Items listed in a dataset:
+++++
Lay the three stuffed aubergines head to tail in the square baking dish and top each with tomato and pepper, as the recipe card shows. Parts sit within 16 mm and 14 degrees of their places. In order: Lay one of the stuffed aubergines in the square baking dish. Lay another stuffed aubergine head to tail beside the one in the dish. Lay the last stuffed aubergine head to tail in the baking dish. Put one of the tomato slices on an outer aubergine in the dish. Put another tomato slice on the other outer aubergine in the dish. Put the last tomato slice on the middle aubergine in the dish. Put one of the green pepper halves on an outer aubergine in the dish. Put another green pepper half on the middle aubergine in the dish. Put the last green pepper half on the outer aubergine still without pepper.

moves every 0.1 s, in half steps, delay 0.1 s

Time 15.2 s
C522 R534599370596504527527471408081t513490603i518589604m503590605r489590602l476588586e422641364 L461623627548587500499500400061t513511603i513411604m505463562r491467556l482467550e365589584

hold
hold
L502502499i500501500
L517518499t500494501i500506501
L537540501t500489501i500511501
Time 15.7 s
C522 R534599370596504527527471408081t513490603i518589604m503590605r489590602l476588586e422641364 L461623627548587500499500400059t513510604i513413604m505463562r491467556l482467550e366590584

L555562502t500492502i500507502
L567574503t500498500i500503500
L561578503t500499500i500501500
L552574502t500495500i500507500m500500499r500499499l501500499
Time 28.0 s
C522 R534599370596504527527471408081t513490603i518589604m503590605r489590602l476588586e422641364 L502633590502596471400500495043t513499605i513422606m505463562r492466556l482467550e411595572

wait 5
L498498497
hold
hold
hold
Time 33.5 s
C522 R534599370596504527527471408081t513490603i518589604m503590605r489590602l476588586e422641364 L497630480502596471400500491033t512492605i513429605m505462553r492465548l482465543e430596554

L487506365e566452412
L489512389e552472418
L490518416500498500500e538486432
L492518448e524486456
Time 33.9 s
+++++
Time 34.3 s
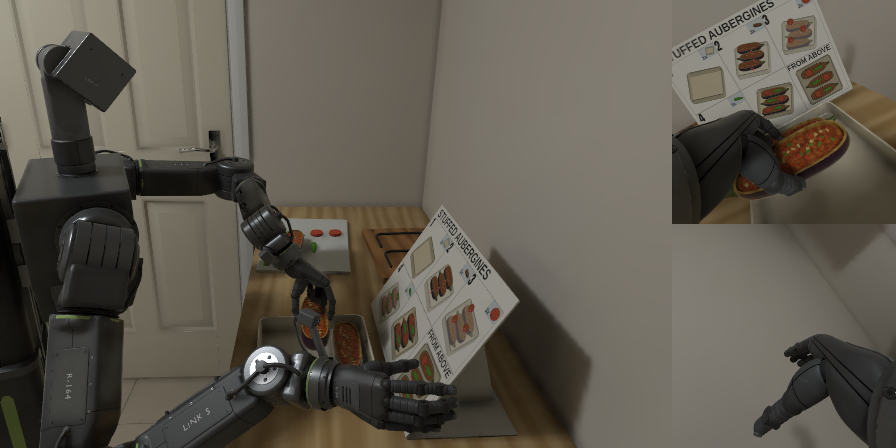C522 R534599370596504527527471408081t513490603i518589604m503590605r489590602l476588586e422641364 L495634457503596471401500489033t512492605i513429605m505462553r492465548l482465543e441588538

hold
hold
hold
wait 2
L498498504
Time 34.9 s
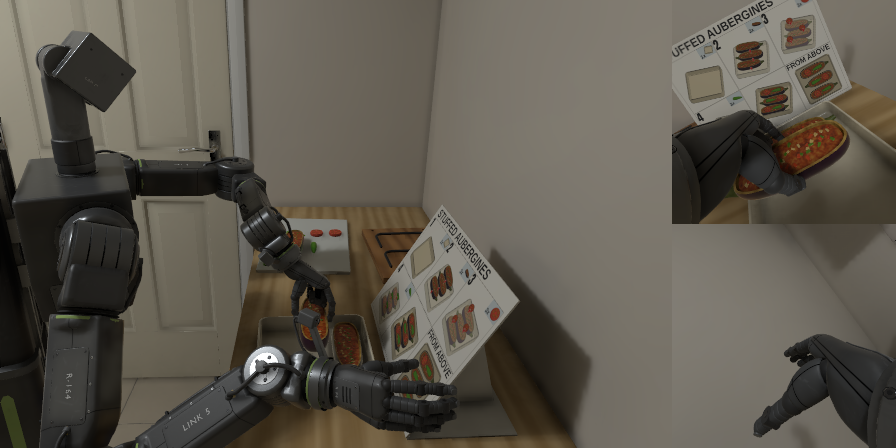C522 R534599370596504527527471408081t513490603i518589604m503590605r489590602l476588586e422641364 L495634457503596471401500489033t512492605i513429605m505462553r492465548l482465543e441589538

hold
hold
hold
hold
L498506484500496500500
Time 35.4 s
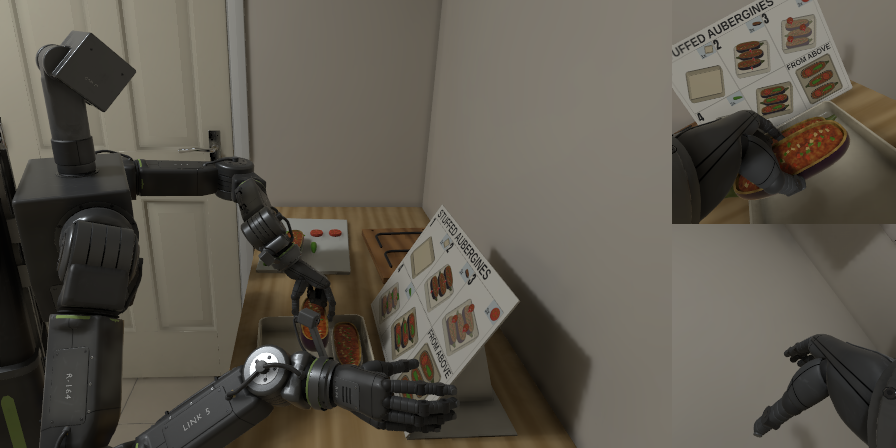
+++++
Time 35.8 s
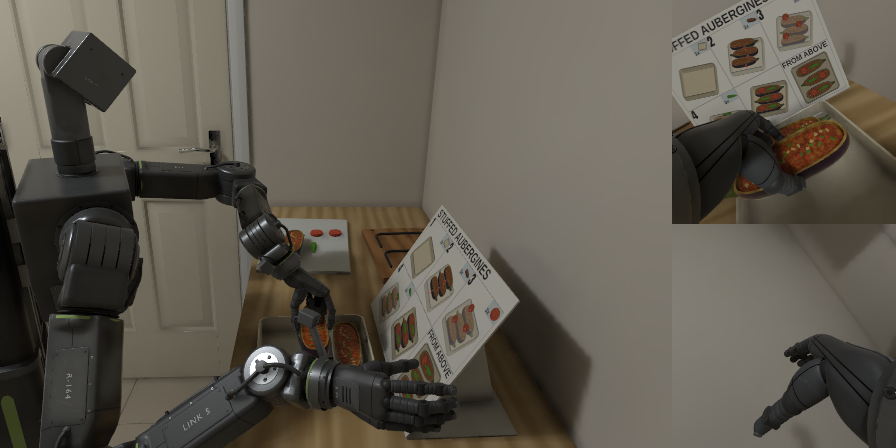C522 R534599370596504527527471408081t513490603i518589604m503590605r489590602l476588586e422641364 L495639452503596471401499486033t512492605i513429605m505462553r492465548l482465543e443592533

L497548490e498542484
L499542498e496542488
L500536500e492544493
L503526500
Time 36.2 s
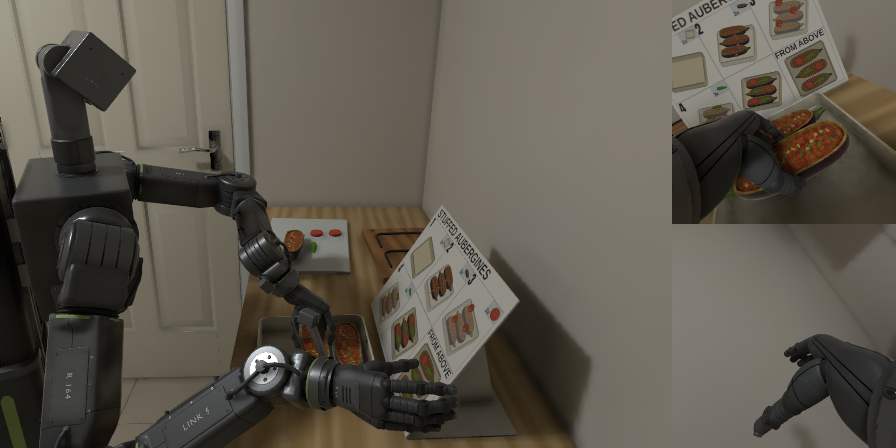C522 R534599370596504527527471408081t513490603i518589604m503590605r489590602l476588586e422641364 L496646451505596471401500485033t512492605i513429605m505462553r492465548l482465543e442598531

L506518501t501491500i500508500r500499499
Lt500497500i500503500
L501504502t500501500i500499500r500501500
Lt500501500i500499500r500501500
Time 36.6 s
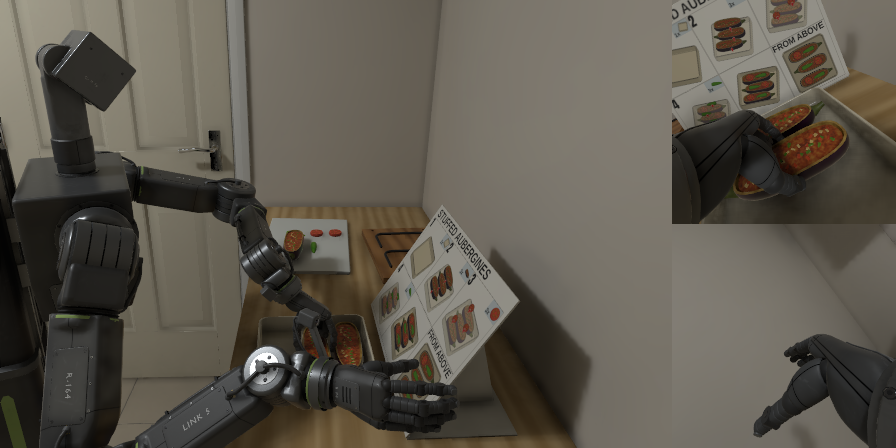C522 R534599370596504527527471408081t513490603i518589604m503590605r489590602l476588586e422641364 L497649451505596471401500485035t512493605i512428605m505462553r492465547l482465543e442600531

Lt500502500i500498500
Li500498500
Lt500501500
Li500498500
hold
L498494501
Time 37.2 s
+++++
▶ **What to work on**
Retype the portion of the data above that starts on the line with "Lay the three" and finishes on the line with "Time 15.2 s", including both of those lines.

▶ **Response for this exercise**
Lay the three stuffed aubergines head to tail in the square baking dish and top each with tomato and pepper, as the recipe card shows. Parts sit within 16 mm and 14 degrees of their places. In order: Lay one of the stuffed aubergines in the square baking dish. Lay another stuffed aubergine head to tail beside the one in the dish. Lay the last stuffed aubergine head to tail in the baking dish. Put one of the tomato slices on an outer aubergine in the dish. Put another tomato slice on the other outer aubergine in the dish. Put the last tomato slice on the middle aubergine in the dish. Put one of the green pepper halves on an outer aubergine in the dish. Put another green pepper half on the middle aubergine in the dish. Put the last green pepper half on the outer aubergine still without pepper.

moves every 0.1 s, in half steps, delay 0.1 s

Time 15.2 s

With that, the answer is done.